Suppose that \((X_1, X_2, \ldots)\) is a sequence of independent random variables with \[ \P\left(X = n^3\right) = \frac{1}{n^2}, \; \P(X_n = 0) = 1 - \frac{1}{n^2}; \quad n \in \N_+ \]

  1. \(X_n \to 0\) as \(n \to \infty\) with probability 1.
  2. \(X_n \to 0\) as \(n \to \infty\) in probability.
  3. \(\E(X_n) \to \infty\) as \(n \to \infty\).
Details:
  1. This follows from the basic characterization of convergence with probability 1: \( \sum_{n=1}^\infty \P(X_n \gt \epsilon) = \sum_{n=1}^\infty 1 / n^2 \lt \infty \) for \( 0 \lt \epsilon \lt 1 \).
  2. This follows since convergence with probability 1 implies convergence in probability.
  3. Note that \( \E(X_n) = n^3 / n^2 = n \) for \( n \in \N_+ \).

The following exercise shows that convergence in mean does not imply convergence with probability 1.

Suppose that \((X_1, X_2, \ldots)\) is a sequence of independent indicator random variables with \[ \P(X_n = 1) = \frac{1}{n}, \; \P(X_n = 0) = 1 - \frac{1}{n}; \quad n \in \N_+ \]

  1. \(\P(X_n = 0 \text{ for infinitely many } n) = 1\).
  2. \(\P(X_n = 1 \text{ for infinitely many } n) = 1\).
  3. \(\P(X_n \text{ does not converge as } n \to \infty) = 1\).
  4. \(X_n \to 0\) as \(n \to \infty\) in \(k\)th mean for every \(k \ge 1\).
Details:
  1. This follows from the second Borel-Cantelli lemma in Sectin 1.6 since \( \sum_{n=1}^\infty \P(X_n = 1) = \sum_{n=1}^\infty 1 / n = \infty \)
  2. This also follows from the second Borel-Cantelli lemma since \( \sum_{n=1}^\infty \P(X_n = 0) = \sum_{n=1}^\infty (1 - 1 / n) = \infty \).
  3. This follows from parts (a) and (b).
  4. Note that \( \E(X_n) = 1 / n \to 0 \) as \( n \to \infty \).

The following exercise show that convergence of the \( k \)th means does not imply convergence in \( k \)th mean.

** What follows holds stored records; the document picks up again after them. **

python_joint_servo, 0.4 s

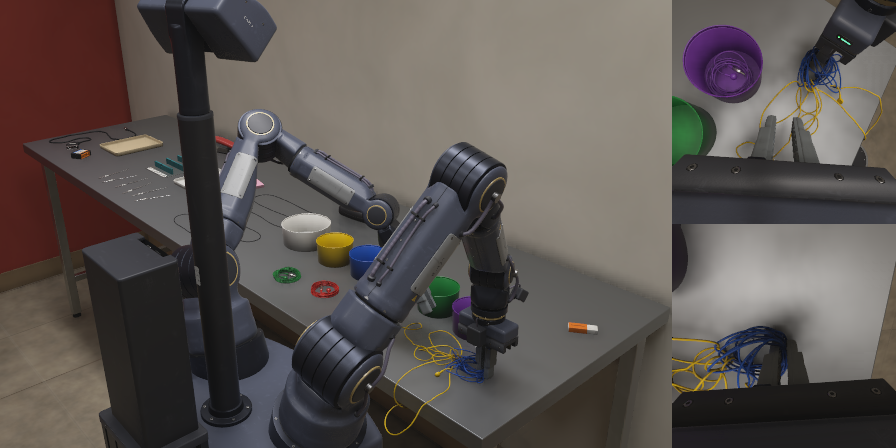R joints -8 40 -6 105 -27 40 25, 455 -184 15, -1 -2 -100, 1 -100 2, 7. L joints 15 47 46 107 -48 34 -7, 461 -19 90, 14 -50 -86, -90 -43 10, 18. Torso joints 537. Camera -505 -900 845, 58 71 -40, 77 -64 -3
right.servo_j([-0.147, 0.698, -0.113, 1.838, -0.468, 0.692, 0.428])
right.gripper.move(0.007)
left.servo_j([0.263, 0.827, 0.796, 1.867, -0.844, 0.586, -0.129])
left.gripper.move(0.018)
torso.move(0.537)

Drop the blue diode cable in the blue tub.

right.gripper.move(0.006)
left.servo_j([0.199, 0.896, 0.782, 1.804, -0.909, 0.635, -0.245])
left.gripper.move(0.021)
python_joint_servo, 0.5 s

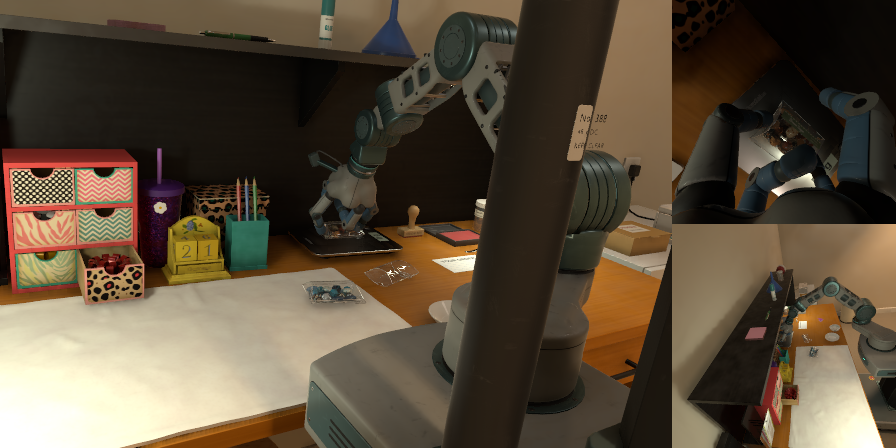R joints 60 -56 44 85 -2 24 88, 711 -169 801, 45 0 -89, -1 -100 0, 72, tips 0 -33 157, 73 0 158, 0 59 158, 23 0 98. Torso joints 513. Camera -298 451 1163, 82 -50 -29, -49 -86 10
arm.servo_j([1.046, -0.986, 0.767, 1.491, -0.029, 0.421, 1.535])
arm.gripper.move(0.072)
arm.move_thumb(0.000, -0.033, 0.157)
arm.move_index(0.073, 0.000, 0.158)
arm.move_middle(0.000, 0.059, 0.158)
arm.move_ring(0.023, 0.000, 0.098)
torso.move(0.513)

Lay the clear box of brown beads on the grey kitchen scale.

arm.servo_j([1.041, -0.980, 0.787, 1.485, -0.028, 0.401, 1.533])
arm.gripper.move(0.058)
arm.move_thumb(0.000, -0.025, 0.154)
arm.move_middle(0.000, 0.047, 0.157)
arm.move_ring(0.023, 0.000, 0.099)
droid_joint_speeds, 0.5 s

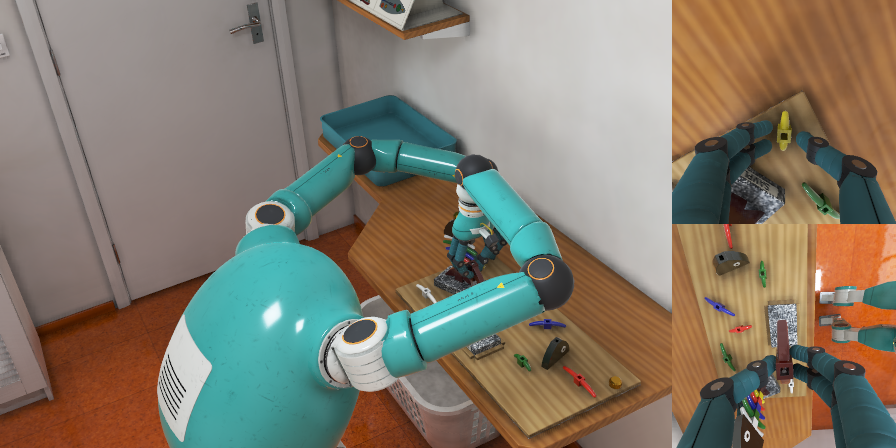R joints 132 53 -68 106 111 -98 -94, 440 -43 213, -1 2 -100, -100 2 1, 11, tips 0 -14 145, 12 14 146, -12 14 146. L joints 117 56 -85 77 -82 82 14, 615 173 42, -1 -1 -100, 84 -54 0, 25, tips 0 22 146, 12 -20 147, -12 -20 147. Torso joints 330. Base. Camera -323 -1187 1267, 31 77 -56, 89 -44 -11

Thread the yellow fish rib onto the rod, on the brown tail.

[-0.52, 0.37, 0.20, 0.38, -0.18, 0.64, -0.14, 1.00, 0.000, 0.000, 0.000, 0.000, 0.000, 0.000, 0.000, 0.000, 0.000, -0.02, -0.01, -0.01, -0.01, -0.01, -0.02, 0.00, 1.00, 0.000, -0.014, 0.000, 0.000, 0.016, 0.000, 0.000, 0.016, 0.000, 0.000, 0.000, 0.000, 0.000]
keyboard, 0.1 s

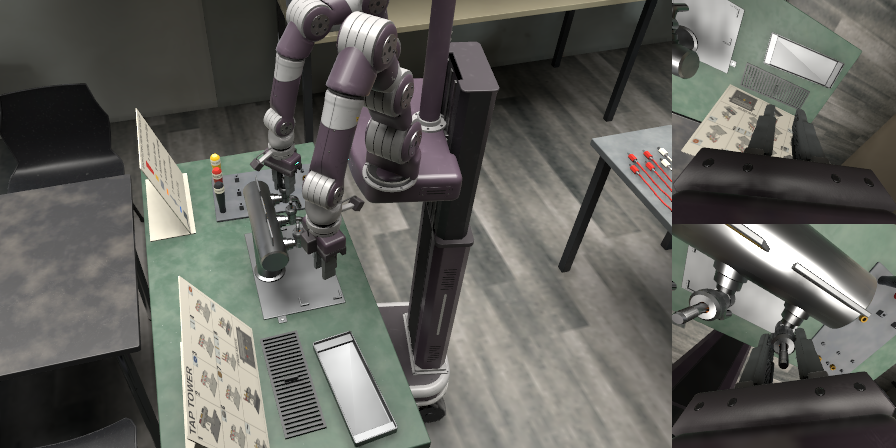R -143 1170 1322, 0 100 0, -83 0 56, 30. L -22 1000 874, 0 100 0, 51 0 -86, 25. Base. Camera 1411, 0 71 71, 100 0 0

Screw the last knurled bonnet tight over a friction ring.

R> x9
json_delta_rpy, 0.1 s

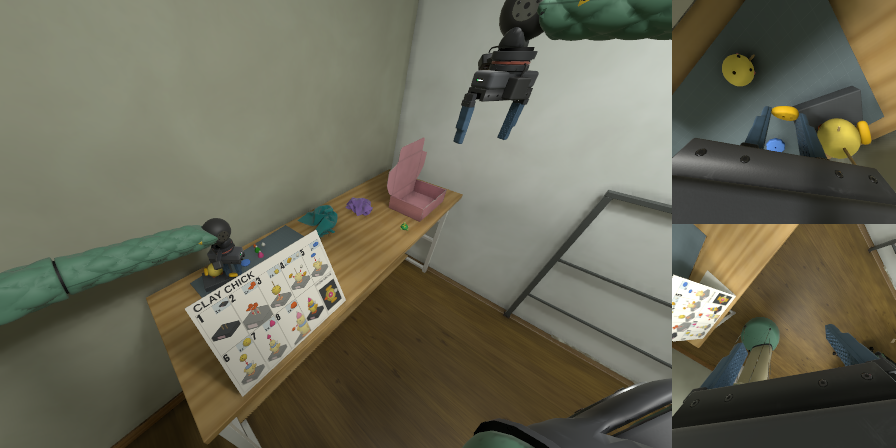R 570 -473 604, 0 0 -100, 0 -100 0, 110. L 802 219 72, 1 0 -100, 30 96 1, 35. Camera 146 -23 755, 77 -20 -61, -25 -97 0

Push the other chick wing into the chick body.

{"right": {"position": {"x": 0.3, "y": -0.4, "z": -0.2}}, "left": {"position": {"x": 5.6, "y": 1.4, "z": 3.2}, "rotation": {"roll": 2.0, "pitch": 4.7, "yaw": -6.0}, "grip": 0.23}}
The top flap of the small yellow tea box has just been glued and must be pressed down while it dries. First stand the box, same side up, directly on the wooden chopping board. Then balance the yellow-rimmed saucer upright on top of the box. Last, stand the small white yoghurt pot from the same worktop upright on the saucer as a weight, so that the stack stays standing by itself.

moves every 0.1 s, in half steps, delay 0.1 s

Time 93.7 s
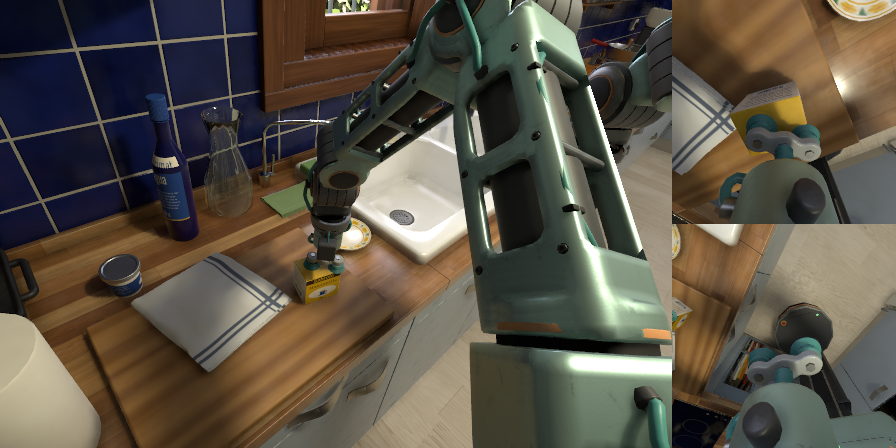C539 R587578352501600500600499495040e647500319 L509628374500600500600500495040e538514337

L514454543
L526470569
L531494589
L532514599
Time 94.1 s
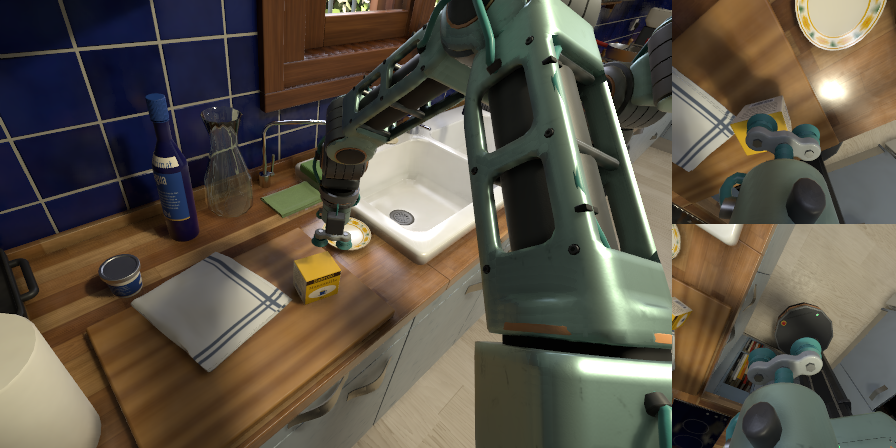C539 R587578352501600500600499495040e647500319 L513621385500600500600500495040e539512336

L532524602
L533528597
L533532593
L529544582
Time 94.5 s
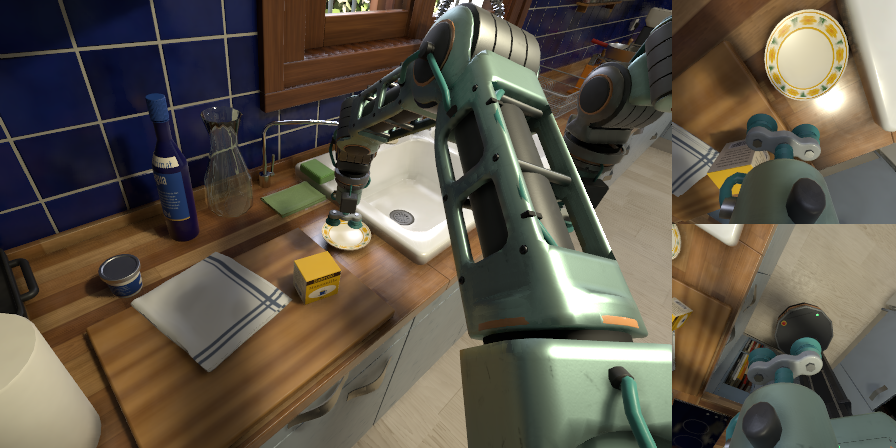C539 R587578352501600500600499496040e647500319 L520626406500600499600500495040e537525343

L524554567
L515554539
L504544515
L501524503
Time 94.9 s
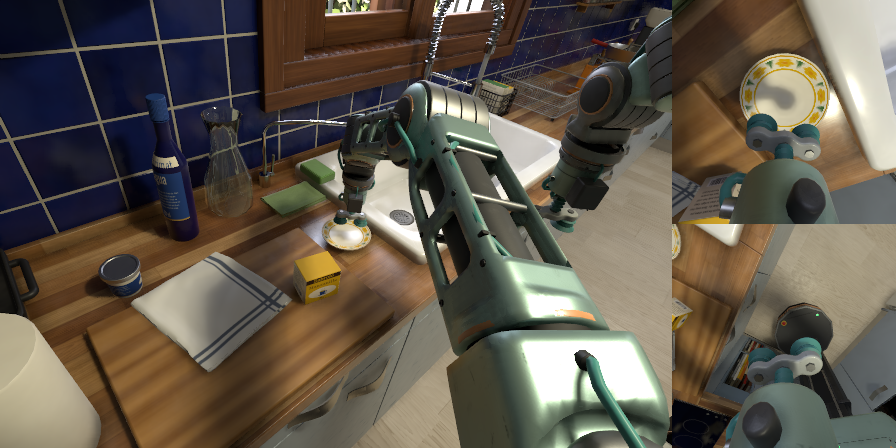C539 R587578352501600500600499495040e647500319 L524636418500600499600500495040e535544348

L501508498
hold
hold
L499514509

Suppose that \( U \) has the Bernoulli distribution with parmaeter \( \frac{1}{2} \), so that \( \P(U = 1) = \P(U = 0) = \frac{1}{2} \). Let \( X_n = U \) for \( n \in \N_+ \) and let \( X = 1 - U \). Let \( k \in [1, \infty) \). Then

  1. \( \E(X_n^k) = \E(X^k) = \frac{1}{2} \) for \( n \in \N_+ \), so \( \E(X_n^k) \to \E(X^k) \) as \( n \to \infty \)
  2. \( \E(|X_n - X|^k) = 1 \) for \( n \in \N \) so \( X_n \) does not converge to \( X \) as \( n \to \infty \) in \( \mathscr L_k \).
Details:
  1. Note that \( X_n^k = U^k = U \) for \( n \in \N_+ \), since \( U \) just takes values 0 and 1. Also, \( U \) and \( 1 - U \) have the same distribution so \( \E(U) = \E(1 - U) = \frac{1}{2} \).
  2. Note that \( X_n - X = U - (1 - U) = 2 U - 1 \) for \( n \in \N_+ \). Again, \( U \) just takes values 0 and 1, so \( |2 U - 1| = 1 \).